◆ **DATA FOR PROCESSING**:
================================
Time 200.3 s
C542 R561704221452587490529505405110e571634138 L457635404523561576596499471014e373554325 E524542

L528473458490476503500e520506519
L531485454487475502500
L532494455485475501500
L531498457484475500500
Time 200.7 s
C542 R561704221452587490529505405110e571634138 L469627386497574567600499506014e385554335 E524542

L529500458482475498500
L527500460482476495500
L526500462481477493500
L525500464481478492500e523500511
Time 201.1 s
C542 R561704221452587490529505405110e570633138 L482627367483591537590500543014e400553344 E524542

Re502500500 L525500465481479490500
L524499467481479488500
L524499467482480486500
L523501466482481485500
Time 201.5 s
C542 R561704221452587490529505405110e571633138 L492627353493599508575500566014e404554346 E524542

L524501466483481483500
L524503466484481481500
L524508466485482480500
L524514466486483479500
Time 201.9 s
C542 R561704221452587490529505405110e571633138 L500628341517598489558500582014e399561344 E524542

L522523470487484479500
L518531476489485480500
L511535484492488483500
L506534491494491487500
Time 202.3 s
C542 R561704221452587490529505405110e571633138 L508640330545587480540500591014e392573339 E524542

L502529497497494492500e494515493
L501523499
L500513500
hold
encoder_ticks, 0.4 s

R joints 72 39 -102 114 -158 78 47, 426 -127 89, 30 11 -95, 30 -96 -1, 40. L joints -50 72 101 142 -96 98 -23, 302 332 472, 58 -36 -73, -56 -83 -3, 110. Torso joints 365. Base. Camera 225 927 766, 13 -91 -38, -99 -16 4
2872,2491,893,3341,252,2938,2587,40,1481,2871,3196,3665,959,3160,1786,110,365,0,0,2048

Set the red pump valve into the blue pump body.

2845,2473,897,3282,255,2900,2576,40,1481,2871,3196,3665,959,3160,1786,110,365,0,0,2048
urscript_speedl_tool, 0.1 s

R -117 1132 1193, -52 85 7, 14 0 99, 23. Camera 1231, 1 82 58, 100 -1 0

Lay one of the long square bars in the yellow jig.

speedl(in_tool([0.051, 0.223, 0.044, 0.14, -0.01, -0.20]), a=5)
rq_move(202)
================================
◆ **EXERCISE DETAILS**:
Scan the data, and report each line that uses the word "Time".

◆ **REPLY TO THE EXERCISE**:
Time 200.3 s
Time 200.7 s
Time 201.1 s
Time 201.5 s
Time 201.9 s
Time 202.3 s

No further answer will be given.